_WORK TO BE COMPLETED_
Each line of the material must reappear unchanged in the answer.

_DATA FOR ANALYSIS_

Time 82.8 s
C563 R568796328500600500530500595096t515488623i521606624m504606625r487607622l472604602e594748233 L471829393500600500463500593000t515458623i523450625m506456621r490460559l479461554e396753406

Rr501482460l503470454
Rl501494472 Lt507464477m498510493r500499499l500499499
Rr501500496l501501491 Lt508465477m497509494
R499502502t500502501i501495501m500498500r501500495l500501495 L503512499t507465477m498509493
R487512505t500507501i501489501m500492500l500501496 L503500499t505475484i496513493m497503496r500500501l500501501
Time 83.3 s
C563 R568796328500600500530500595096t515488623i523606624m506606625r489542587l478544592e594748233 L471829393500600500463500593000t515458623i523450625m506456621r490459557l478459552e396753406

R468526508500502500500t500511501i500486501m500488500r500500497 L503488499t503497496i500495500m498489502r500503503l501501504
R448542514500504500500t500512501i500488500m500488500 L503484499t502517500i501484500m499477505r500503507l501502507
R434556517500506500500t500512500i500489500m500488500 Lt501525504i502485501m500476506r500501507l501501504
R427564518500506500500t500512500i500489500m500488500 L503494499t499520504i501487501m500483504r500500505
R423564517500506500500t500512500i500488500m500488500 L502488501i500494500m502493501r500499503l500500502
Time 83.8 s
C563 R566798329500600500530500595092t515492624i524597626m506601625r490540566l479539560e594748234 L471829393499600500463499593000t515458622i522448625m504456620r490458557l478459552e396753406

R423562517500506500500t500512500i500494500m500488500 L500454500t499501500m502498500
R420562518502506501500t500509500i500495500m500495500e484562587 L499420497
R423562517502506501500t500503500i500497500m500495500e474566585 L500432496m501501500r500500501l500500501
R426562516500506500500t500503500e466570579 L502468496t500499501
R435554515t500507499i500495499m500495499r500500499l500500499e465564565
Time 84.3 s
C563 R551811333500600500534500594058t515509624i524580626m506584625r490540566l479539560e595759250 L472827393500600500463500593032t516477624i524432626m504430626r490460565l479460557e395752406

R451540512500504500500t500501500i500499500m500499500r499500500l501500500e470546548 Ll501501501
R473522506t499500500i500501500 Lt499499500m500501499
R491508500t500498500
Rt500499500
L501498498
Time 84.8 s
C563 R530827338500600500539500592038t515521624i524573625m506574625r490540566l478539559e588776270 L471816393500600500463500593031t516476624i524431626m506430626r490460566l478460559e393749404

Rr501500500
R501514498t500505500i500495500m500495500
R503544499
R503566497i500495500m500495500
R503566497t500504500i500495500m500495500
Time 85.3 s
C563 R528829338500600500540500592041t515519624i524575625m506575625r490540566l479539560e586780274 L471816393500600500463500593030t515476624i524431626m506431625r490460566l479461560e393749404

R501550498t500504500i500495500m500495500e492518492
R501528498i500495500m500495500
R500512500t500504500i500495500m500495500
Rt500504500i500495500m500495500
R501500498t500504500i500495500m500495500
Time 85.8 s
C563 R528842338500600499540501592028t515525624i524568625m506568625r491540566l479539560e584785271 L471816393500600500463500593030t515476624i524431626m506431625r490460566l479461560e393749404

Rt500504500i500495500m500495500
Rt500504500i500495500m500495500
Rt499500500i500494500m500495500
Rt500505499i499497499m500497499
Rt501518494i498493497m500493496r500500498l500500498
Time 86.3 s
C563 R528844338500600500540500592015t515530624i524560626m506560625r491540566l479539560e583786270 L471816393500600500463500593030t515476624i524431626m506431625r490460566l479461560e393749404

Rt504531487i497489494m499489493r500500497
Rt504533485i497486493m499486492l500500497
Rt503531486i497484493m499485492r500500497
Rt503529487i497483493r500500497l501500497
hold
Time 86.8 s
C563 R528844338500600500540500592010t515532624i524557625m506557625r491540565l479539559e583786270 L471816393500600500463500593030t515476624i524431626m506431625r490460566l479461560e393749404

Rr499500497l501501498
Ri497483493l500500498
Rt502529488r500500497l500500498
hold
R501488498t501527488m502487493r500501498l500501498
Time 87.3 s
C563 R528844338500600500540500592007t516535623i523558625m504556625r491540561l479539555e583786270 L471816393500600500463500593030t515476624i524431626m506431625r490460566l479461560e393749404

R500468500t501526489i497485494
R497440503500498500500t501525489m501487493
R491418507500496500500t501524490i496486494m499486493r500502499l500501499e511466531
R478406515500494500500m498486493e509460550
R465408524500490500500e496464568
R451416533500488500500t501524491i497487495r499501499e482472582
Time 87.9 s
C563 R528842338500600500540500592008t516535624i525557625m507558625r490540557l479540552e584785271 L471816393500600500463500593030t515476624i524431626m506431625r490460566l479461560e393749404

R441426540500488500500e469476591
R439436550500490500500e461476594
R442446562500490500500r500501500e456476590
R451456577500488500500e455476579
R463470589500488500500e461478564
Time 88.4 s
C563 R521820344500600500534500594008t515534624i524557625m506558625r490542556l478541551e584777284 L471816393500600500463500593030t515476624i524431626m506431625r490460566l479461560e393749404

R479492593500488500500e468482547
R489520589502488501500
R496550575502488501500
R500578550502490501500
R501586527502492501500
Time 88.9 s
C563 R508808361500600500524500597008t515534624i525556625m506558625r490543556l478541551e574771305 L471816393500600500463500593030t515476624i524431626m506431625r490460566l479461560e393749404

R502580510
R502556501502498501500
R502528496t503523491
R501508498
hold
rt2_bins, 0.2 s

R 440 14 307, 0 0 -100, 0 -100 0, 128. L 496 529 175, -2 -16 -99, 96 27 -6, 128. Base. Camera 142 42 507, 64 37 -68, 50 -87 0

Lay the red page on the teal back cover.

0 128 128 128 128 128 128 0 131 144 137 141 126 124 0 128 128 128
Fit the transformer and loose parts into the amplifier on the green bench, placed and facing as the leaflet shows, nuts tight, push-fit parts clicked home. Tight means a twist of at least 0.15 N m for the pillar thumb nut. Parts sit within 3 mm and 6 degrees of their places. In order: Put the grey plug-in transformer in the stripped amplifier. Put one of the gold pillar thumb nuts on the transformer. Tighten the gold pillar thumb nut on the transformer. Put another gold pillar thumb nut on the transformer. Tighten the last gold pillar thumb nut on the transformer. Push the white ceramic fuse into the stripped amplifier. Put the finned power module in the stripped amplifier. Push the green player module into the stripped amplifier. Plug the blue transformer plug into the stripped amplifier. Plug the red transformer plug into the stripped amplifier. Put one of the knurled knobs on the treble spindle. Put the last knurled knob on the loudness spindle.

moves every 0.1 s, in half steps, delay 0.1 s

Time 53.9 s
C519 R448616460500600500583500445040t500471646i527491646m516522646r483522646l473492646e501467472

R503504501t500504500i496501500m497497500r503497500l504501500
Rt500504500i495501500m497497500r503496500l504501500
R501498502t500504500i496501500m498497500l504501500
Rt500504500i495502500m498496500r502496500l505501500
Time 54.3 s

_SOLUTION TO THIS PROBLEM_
Time 82.8 s
C563 R568796328500600500530500595096t515488623i521606624m504606625r487607622l472604602e594748233 L471829393500600500463500593000t515458623i523450625m506456621r490460559l479461554e396753406

Rr501482460l503470454
Rl501494472 Lt507464477m498510493r500499499l500499499
Rr501500496l501501491 Lt508465477m497509494
R499502502t500502501i501495501m500498500r501500495l500501495 L503512499t507465477m498509493
R487512505t500507501i501489501m500492500l500501496 L503500499t505475484i496513493m497503496r500500501l500501501
Time 83.3 s
C563 R568796328500600500530500595096t515488623i523606624m506606625r489542587l478544592e594748233 L471829393500600500463500593000t515458623i523450625m506456621r490459557l478459552e396753406

R468526508500502500500t500511501i500486501m500488500r500500497 L503488499t503497496i500495500m498489502r500503503l501501504
R448542514500504500500t500512501i500488500m500488500 L503484499t502517500i501484500m499477505r500503507l501502507
R434556517500506500500t500512500i500489500m500488500 Lt501525504i502485501m500476506r500501507l501501504
R427564518500506500500t500512500i500489500m500488500 L503494499t499520504i501487501m500483504r500500505
R423564517500506500500t500512500i500488500m500488500 L502488501i500494500m502493501r500499503l500500502
Time 83.8 s
C563 R566798329500600500530500595092t515492624i524597626m506601625r490540566l479539560e594748234 L471829393499600500463499593000t515458622i522448625m504456620r490458557l478459552e396753406

R423562517500506500500t500512500i500494500m500488500 L500454500t499501500m502498500
R420562518502506501500t500509500i500495500m500495500e484562587 L499420497
R423562517502506501500t500503500i500497500m500495500e474566585 L500432496m501501500r500500501l500500501
R426562516500506500500t500503500e466570579 L502468496t500499501
R435554515t500507499i500495499m500495499r500500499l500500499e465564565
Time 84.3 s
C563 R551811333500600500534500594058t515509624i524580626m506584625r490540566l479539560e595759250 L472827393500600500463500593032t516477624i524432626m504430626r490460565l479460557e395752406

R451540512500504500500t500501500i500499500m500499500r499500500l501500500e470546548 Ll501501501
R473522506t499500500i500501500 Lt499499500m500501499
R491508500t500498500
Rt500499500
L501498498
Time 84.8 s
C563 R530827338500600500539500592038t515521624i524573625m506574625r490540566l478539559e588776270 L471816393500600500463500593031t516476624i524431626m506430626r490460566l478460559e393749404

Rr501500500
R501514498t500505500i500495500m500495500
R503544499
R503566497i500495500m500495500
R503566497t500504500i500495500m500495500
Time 85.3 s
C563 R528829338500600500540500592041t515519624i524575625m506575625r490540566l479539560e586780274 L471816393500600500463500593030t515476624i524431626m506431625r490460566l479461560e393749404

R501550498t500504500i500495500m500495500e492518492
R501528498i500495500m500495500
R500512500t500504500i500495500m500495500
Rt500504500i500495500m500495500
R501500498t500504500i500495500m500495500
Time 85.8 s
C563 R528842338500600499540501592028t515525624i524568625m506568625r491540566l479539560e584785271 L471816393500600500463500593030t515476624i524431626m506431625r490460566l479461560e393749404

Rt500504500i500495500m500495500
Rt500504500i500495500m500495500
Rt499500500i500494500m500495500
Rt500505499i499497499m500497499
Rt501518494i498493497m500493496r500500498l500500498
Time 86.3 s
C563 R528844338500600500540500592015t515530624i524560626m506560625r491540566l479539560e583786270 L471816393500600500463500593030t515476624i524431626m506431625r490460566l479461560e393749404

Rt504531487i497489494m499489493r500500497
Rt504533485i497486493m499486492l500500497
Rt503531486i497484493m499485492r500500497
Rt503529487i497483493r500500497l501500497
hold
Time 86.8 s
C563 R528844338500600500540500592010t515532624i524557625m506557625r491540565l479539559e583786270 L471816393500600500463500593030t515476624i524431626m506431625r490460566l479461560e393749404

Rr499500497l501501498
Ri497483493l500500498
Rt502529488r500500497l500500498
hold
R501488498t501527488m502487493r500501498l500501498
Time 87.3 s
C563 R528844338500600500540500592007t516535623i523558625m504556625r491540561l479539555e583786270 L471816393500600500463500593030t515476624i524431626m506431625r490460566l479461560e393749404

R500468500t501526489i497485494
R497440503500498500500t501525489m501487493
R491418507500496500500t501524490i496486494m499486493r500502499l500501499e511466531
R478406515500494500500m498486493e509460550
R465408524500490500500e496464568
R451416533500488500500t501524491i497487495r499501499e482472582
Time 87.9 s
C563 R528842338500600500540500592008t516535624i525557625m507558625r490540557l479540552e584785271 L471816393500600500463500593030t515476624i524431626m506431625r490460566l479461560e393749404

R441426540500488500500e469476591
R439436550500490500500e461476594
R442446562500490500500r500501500e456476590
R451456577500488500500e455476579
R463470589500488500500e461478564
Time 88.4 s
C563 R521820344500600500534500594008t515534624i524557625m506558625r490542556l478541551e584777284 L471816393500600500463500593030t515476624i524431626m506431625r490460566l479461560e393749404

R479492593500488500500e468482547
R489520589502488501500
R496550575502488501500
R500578550502490501500
R501586527502492501500
Time 88.9 s
C563 R508808361500600500524500597008t515534624i525556625m506558625r490543556l478541551e574771305 L471816393500600500463500593030t515476624i524431626m506431625r490460566l479461560e393749404

R502580510
R502556501502498501500
R502528496t503523491
R501508498
hold
rt2_bins, 0.2 s

R 440 14 307, 0 0 -100, 0 -100 0, 128. L 496 529 175, -2 -16 -99, 96 27 -6, 128. Base. Camera 142 42 507, 64 37 -68, 50 -87 0

Lay the red page on the teal back cover.

0 128 128 128 128 128 128 0 131 144 137 141 126 124 0 128 128 128
Fit the transformer and loose parts into the amplifier on the green bench, placed and facing as the leaflet shows, nuts tight, push-fit parts clicked home. Tight means a twist of at least 0.15 N m for the pillar thumb nut. Parts sit within 3 mm and 6 degrees of their places. In order: Put the grey plug-in transformer in the stripped amplifier. Put one of the gold pillar thumb nuts on the transformer. Tighten the gold pillar thumb nut on the transformer. Put another gold pillar thumb nut on the transformer. Tighten the last gold pillar thumb nut on the transformer. Push the white ceramic fuse into the stripped amplifier. Put the finned power module in the stripped amplifier. Push the green player module into the stripped amplifier. Plug the blue transformer plug into the stripped amplifier. Plug the red transformer plug into the stripped amplifier. Put one of the knurled knobs on the treble spindle. Put the last knurled knob on the loudness spindle.

moves every 0.1 s, in half steps, delay 0.1 s

Time 53.9 s
C519 R448616460500600500583500445040t500471646i527491646m516522646r483522646l473492646e501467472

R503504501t500504500i496501500m497497500r503497500l504501500
Rt500504500i495501500m497497500r503496500l504501500
R501498502t500504500i496501500m498497500l504501500
Rt500504500i495502500m498496500r502496500l505501500
Time 54.3 s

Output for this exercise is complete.